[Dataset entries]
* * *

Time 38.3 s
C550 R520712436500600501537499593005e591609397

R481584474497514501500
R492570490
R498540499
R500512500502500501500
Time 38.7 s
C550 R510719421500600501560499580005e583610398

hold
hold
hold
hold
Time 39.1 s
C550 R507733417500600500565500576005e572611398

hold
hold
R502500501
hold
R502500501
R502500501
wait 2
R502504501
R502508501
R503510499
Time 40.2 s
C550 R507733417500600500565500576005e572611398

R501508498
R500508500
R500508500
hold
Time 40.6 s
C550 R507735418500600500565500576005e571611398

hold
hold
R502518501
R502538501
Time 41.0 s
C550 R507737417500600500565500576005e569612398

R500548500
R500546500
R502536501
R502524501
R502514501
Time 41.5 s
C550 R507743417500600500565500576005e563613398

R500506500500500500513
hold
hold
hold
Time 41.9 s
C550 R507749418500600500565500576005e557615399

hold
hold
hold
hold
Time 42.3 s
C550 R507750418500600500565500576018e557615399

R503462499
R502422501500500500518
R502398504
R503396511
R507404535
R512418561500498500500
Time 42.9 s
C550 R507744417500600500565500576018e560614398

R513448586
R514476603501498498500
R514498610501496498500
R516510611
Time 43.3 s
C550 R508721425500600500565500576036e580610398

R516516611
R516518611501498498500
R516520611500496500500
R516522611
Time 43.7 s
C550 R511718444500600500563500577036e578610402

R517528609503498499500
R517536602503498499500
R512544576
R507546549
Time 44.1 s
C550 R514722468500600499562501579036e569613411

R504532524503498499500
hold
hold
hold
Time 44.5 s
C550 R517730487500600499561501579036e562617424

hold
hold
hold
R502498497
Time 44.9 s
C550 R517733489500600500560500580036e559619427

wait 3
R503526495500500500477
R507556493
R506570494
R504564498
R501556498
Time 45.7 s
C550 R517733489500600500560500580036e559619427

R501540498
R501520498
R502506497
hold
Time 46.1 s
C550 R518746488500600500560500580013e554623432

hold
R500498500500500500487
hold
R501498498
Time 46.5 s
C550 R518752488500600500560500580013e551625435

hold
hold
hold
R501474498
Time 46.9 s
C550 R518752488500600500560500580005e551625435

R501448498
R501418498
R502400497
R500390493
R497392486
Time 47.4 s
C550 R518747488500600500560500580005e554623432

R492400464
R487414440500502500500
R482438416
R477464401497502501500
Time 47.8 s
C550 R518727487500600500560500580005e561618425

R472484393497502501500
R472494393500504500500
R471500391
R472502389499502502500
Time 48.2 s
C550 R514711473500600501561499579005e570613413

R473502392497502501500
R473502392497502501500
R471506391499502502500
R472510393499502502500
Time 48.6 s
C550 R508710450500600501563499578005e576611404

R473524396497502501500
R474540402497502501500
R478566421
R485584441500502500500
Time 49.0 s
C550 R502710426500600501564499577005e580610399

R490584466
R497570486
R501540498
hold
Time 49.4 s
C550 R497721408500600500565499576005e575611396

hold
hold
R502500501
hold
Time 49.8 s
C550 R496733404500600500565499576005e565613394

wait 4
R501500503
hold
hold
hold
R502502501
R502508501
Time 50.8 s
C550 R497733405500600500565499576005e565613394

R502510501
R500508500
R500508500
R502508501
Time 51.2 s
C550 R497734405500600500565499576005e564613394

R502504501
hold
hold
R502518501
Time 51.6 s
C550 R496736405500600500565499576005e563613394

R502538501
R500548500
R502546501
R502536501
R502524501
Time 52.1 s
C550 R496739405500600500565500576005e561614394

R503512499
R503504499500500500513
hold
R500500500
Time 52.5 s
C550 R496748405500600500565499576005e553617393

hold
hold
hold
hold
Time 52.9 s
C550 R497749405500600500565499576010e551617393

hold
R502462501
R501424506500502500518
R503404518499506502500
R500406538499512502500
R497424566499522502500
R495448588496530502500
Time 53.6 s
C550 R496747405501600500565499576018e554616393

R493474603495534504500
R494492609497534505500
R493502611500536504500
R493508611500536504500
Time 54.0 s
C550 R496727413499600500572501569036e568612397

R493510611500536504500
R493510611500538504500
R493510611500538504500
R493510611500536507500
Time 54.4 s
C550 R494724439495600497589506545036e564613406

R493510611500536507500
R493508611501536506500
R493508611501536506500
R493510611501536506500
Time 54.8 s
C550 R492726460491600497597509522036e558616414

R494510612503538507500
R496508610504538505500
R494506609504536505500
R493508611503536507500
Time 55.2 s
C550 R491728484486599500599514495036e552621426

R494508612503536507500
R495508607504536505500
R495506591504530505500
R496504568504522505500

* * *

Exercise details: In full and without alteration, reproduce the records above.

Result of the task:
Time 38.3 s
C550 R520712436500600501537499593005e591609397

R481584474497514501500
R492570490
R498540499
R500512500502500501500
Time 38.7 s
C550 R510719421500600501560499580005e583610398

hold
hold
hold
hold
Time 39.1 s
C550 R507733417500600500565500576005e572611398

hold
hold
R502500501
hold
R502500501
R502500501
wait 2
R502504501
R502508501
R503510499
Time 40.2 s
C550 R507733417500600500565500576005e572611398

R501508498
R500508500
R500508500
hold
Time 40.6 s
C550 R507735418500600500565500576005e571611398

hold
hold
R502518501
R502538501
Time 41.0 s
C550 R507737417500600500565500576005e569612398

R500548500
R500546500
R502536501
R502524501
R502514501
Time 41.5 s
C550 R507743417500600500565500576005e563613398

R500506500500500500513
hold
hold
hold
Time 41.9 s
C550 R507749418500600500565500576005e557615399

hold
hold
hold
hold
Time 42.3 s
C550 R507750418500600500565500576018e557615399

R503462499
R502422501500500500518
R502398504
R503396511
R507404535
R512418561500498500500
Time 42.9 s
C550 R507744417500600500565500576018e560614398

R513448586
R514476603501498498500
R514498610501496498500
R516510611
Time 43.3 s
C550 R508721425500600500565500576036e580610398

R516516611
R516518611501498498500
R516520611500496500500
R516522611
Time 43.7 s
C550 R511718444500600500563500577036e578610402

R517528609503498499500
R517536602503498499500
R512544576
R507546549
Time 44.1 s
C550 R514722468500600499562501579036e569613411

R504532524503498499500
hold
hold
hold
Time 44.5 s
C550 R517730487500600499561501579036e562617424

hold
hold
hold
R502498497
Time 44.9 s
C550 R517733489500600500560500580036e559619427

wait 3
R503526495500500500477
R507556493
R506570494
R504564498
R501556498
Time 45.7 s
C550 R517733489500600500560500580036e559619427

R501540498
R501520498
R502506497
hold
Time 46.1 s
C550 R518746488500600500560500580013e554623432

hold
R500498500500500500487
hold
R501498498
Time 46.5 s
C550 R518752488500600500560500580013e551625435

hold
hold
hold
R501474498
Time 46.9 s
C550 R518752488500600500560500580005e551625435

R501448498
R501418498
R502400497
R500390493
R497392486
Time 47.4 s
C550 R518747488500600500560500580005e554623432

R492400464
R487414440500502500500
R482438416
R477464401497502501500
Time 47.8 s
C550 R518727487500600500560500580005e561618425

R472484393497502501500
R472494393500504500500
R471500391
R472502389499502502500
Time 48.2 s
C550 R514711473500600501561499579005e570613413

R473502392497502501500
R473502392497502501500
R471506391499502502500
R472510393499502502500
Time 48.6 s
C550 R508710450500600501563499578005e576611404

R473524396497502501500
R474540402497502501500
R478566421
R485584441500502500500
Time 49.0 s
C550 R502710426500600501564499577005e580610399

R490584466
R497570486
R501540498
hold
Time 49.4 s
C550 R497721408500600500565499576005e575611396

hold
hold
R502500501
hold
Time 49.8 s
C550 R496733404500600500565499576005e565613394

wait 4
R501500503
hold
hold
hold
R502502501
R502508501
Time 50.8 s
C550 R497733405500600500565499576005e565613394

R502510501
R500508500
R500508500
R502508501
Time 51.2 s
C550 R497734405500600500565499576005e564613394

R502504501
hold
hold
R502518501
Time 51.6 s
C550 R496736405500600500565499576005e563613394

R502538501
R500548500
R502546501
R502536501
R502524501
Time 52.1 s
C550 R496739405500600500565500576005e561614394

R503512499
R503504499500500500513
hold
R500500500
Time 52.5 s
C550 R496748405500600500565499576005e553617393

hold
hold
hold
hold
Time 52.9 s
C550 R497749405500600500565499576010e551617393

hold
R502462501
R501424506500502500518
R503404518499506502500
R500406538499512502500
R497424566499522502500
R495448588496530502500
Time 53.6 s
C550 R496747405501600500565499576018e554616393

R493474603495534504500
R494492609497534505500
R493502611500536504500
R493508611500536504500
Time 54.0 s
C550 R496727413499600500572501569036e568612397

R493510611500536504500
R493510611500538504500
R493510611500538504500
R493510611500536507500
Time 54.4 s
C550 R494724439495600497589506545036e564613406

R493510611500536507500
R493508611501536506500
R493508611501536506500
R493510611501536506500
Time 54.8 s
C550 R492726460491600497597509522036e558616414

R494510612503538507500
R496508610504538505500
R494506609504536505500
R493508611503536507500
Time 55.2 s
C550 R491728484486599500599514495036e552621426

R494508612503536507500
R495508607504536505500
R495506591504530505500
R496504568504522505500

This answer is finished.